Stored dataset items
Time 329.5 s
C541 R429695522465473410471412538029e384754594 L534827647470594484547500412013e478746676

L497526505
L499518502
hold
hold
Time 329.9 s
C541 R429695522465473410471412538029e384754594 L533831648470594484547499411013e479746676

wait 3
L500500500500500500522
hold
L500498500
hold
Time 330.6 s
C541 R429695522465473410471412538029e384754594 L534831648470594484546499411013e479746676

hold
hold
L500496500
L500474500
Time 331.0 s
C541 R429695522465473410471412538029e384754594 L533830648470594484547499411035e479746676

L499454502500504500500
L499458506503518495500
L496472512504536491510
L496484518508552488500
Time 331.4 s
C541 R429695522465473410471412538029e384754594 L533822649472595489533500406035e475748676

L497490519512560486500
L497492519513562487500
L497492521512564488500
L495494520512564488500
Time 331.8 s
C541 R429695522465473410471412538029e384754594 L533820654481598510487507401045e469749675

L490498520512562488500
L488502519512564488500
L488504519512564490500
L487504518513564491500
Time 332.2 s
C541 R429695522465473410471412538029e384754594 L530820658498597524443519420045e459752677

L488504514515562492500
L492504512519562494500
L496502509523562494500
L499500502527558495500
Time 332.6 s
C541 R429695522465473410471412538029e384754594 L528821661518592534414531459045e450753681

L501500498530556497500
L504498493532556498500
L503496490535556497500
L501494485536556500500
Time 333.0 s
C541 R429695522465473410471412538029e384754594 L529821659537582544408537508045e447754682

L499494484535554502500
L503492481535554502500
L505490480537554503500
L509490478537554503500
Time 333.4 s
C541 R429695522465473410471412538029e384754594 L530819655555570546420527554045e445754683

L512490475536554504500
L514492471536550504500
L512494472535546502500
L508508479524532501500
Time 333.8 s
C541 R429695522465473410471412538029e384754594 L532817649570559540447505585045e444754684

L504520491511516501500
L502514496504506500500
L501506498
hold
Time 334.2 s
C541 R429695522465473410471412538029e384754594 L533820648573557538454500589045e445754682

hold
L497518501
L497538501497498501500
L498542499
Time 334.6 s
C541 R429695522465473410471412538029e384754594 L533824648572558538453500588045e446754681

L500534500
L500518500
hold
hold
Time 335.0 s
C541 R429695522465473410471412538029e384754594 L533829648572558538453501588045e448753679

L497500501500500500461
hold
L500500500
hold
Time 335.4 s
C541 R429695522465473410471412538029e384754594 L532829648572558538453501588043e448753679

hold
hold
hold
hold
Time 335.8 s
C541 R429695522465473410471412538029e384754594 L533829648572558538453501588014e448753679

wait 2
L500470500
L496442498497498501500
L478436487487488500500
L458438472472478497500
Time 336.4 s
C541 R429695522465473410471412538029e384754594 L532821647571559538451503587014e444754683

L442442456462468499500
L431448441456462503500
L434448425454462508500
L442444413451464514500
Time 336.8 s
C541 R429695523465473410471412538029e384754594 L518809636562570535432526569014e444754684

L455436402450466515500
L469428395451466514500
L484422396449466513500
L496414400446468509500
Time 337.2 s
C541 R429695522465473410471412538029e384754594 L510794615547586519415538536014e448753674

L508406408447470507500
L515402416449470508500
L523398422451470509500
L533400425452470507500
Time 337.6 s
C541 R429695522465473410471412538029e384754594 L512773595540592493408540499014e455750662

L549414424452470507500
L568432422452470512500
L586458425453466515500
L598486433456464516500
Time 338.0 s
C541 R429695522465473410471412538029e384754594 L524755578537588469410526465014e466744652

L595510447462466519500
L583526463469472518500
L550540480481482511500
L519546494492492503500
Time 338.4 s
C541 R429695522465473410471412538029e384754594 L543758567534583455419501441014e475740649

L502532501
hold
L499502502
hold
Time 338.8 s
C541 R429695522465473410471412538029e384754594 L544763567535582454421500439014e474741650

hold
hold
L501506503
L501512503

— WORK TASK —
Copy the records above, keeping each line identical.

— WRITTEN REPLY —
Time 329.5 s
C541 R429695522465473410471412538029e384754594 L534827647470594484547500412013e478746676

L497526505
L499518502
hold
hold
Time 329.9 s
C541 R429695522465473410471412538029e384754594 L533831648470594484547499411013e479746676

wait 3
L500500500500500500522
hold
L500498500
hold
Time 330.6 s
C541 R429695522465473410471412538029e384754594 L534831648470594484546499411013e479746676

hold
hold
L500496500
L500474500
Time 331.0 s
C541 R429695522465473410471412538029e384754594 L533830648470594484547499411035e479746676

L499454502500504500500
L499458506503518495500
L496472512504536491510
L496484518508552488500
Time 331.4 s
C541 R429695522465473410471412538029e384754594 L533822649472595489533500406035e475748676

L497490519512560486500
L497492519513562487500
L497492521512564488500
L495494520512564488500
Time 331.8 s
C541 R429695522465473410471412538029e384754594 L533820654481598510487507401045e469749675

L490498520512562488500
L488502519512564488500
L488504519512564490500
L487504518513564491500
Time 332.2 s
C541 R429695522465473410471412538029e384754594 L530820658498597524443519420045e459752677

L488504514515562492500
L492504512519562494500
L496502509523562494500
L499500502527558495500
Time 332.6 s
C541 R429695522465473410471412538029e384754594 L528821661518592534414531459045e450753681

L501500498530556497500
L504498493532556498500
L503496490535556497500
L501494485536556500500
Time 333.0 s
C541 R429695522465473410471412538029e384754594 L529821659537582544408537508045e447754682

L499494484535554502500
L503492481535554502500
L505490480537554503500
L509490478537554503500
Time 333.4 s
C541 R429695522465473410471412538029e384754594 L530819655555570546420527554045e445754683

L512490475536554504500
L514492471536550504500
L512494472535546502500
L508508479524532501500
Time 333.8 s
C541 R429695522465473410471412538029e384754594 L532817649570559540447505585045e444754684

L504520491511516501500
L502514496504506500500
L501506498
hold
Time 334.2 s
C541 R429695522465473410471412538029e384754594 L533820648573557538454500589045e445754682

hold
L497518501
L497538501497498501500
L498542499
Time 334.6 s
C541 R429695522465473410471412538029e384754594 L533824648572558538453500588045e446754681

L500534500
L500518500
hold
hold
Time 335.0 s
C541 R429695522465473410471412538029e384754594 L533829648572558538453501588045e448753679

L497500501500500500461
hold
L500500500
hold
Time 335.4 s
C541 R429695522465473410471412538029e384754594 L532829648572558538453501588043e448753679

hold
hold
hold
hold
Time 335.8 s
C541 R429695522465473410471412538029e384754594 L533829648572558538453501588014e448753679

wait 2
L500470500
L496442498497498501500
L478436487487488500500
L458438472472478497500
Time 336.4 s
C541 R429695522465473410471412538029e384754594 L532821647571559538451503587014e444754683

L442442456462468499500
L431448441456462503500
L434448425454462508500
L442444413451464514500
Time 336.8 s
C541 R429695523465473410471412538029e384754594 L518809636562570535432526569014e444754684

L455436402450466515500
L469428395451466514500
L484422396449466513500
L496414400446468509500
Time 337.2 s
C541 R429695522465473410471412538029e384754594 L510794615547586519415538536014e448753674

L508406408447470507500
L515402416449470508500
L523398422451470509500
L533400425452470507500
Time 337.6 s
C541 R429695522465473410471412538029e384754594 L512773595540592493408540499014e455750662

L549414424452470507500
L568432422452470512500
L586458425453466515500
L598486433456464516500
Time 338.0 s
C541 R429695522465473410471412538029e384754594 L524755578537588469410526465014e466744652

L595510447462466519500
L583526463469472518500
L550540480481482511500
L519546494492492503500
Time 338.4 s
C541 R429695522465473410471412538029e384754594 L543758567534583455419501441014e475740649

L502532501
hold
L499502502
hold
Time 338.8 s
C541 R429695522465473410471412538029e384754594 L544763567535582454421500439014e474741650

hold
hold
L501506503
L501512503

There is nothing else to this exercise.